Commenting on the report ahead of its formal launch at Portcullis House on Wednesday, shadow home secretary Diane Abbot said: "We must stand up to those who wish to stir division and look to break up our communities, by spreading fear and hatred of the ‘other’.

“We must not merely tolerate difference and diversity, but respect and celebrate its impact on our nation,” added Abbot who contributed to the report.

Another contributor to the report, former government minister Sayeeda Warsi, also called for emphasising “the everyday success stories from across the United Kingdom” while highlighting that “a community is best integrated when it feels it belongs and matters.”

‘Only six percent’

The report comes as the UK government launched a consultation regarding a new strategy to “tackle the root cause of poor integration and create a stronger, more unified Britain”, according to a press release published on Wednesday.

Central to the government’s strategy to integrate UK communities is boosting English language skills, especially among women, and promoting British values in education.
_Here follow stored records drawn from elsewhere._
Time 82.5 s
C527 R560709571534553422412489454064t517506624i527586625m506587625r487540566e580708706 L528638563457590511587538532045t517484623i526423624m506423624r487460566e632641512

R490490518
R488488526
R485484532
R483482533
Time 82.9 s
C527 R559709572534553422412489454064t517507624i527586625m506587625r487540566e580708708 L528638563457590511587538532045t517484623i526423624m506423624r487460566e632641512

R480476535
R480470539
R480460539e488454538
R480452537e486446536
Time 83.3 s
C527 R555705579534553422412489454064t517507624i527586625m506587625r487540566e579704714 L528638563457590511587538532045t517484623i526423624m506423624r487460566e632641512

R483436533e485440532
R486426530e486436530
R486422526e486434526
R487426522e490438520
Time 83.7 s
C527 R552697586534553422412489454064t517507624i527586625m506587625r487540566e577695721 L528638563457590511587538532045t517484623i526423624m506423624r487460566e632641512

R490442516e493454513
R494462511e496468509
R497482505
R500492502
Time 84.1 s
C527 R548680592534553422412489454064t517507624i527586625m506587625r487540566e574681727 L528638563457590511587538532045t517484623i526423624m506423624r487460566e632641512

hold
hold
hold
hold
We must stand up to those who wish to stir division and look to break up our communities, by spreading fear and hatred of the ‘other’

- Diane Abott, shadow home secretary

The UK’s communities secretary Sajid Javid promised on Wednesday to expand the teaching of English to immigrants as he warned that up to 70 percent of those unable to speak the language were women, and most of them were from Pakistani or Bangladeshi communities.
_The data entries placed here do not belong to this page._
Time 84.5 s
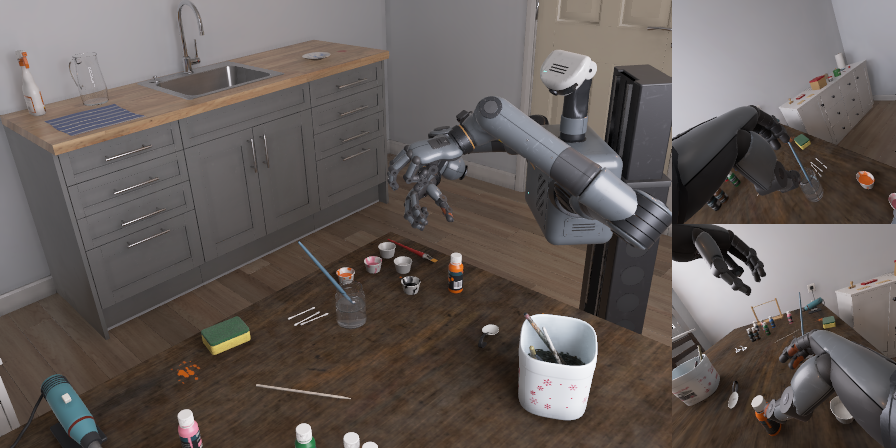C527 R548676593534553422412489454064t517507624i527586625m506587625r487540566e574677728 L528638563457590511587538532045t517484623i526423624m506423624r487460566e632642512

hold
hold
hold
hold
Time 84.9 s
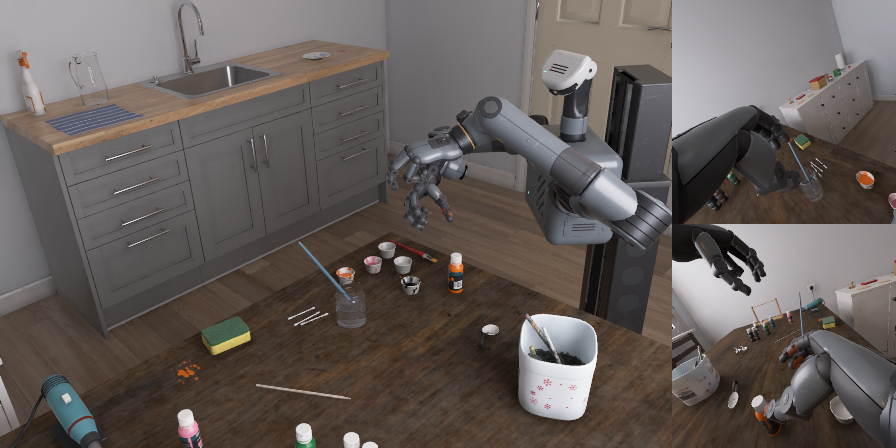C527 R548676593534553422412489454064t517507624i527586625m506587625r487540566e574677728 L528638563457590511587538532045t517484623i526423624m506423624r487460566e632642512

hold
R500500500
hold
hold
Ahead of the publication of the green paper that will pledge £50m to boost integration in Britain, Javid told the Guardian that 770,000 people living in England speak no English or hardly any.

Criticising the move, MCB’s Miqdaad Versi stated that the plan would be unlikely to create much of an impact due to increasing cuts to English language programmes over the past six years.  

According to the MCB report, which it hopes will inform government thinking on integration, only six percent of the Muslim communities in Britain are struggling to speak English.

The report also points out that 73 percent of the more than two million UK Muslims are proud to state that their national identity is British.  

Former UK prime minister David Cameron was accused in 2016 of stigmatising Muslim women after he announced plans to help them learn English and warned that migrant spouses who fail language tests may have to leave the UK.

Cameron had also suggested that language classes for Muslim women could help stop radicalisation.

The news also comes after Dame Louise Casey called on UK PM Theresa May on Monday to set a target date for “everybody in the country” to speak English. Casey, who wrote a report for the government on integration in 2016, said a "common language" would help to "heal rifts across Britain".

The Casey report has been described as "inflammatory" and "divisive" by its critics for suggesting that immigrants swear an “integration oath” to maintain British values and that Muslims and members of other minority faith groups showed less progressive views towards “women’s equality, sexuality and freedom of speech”.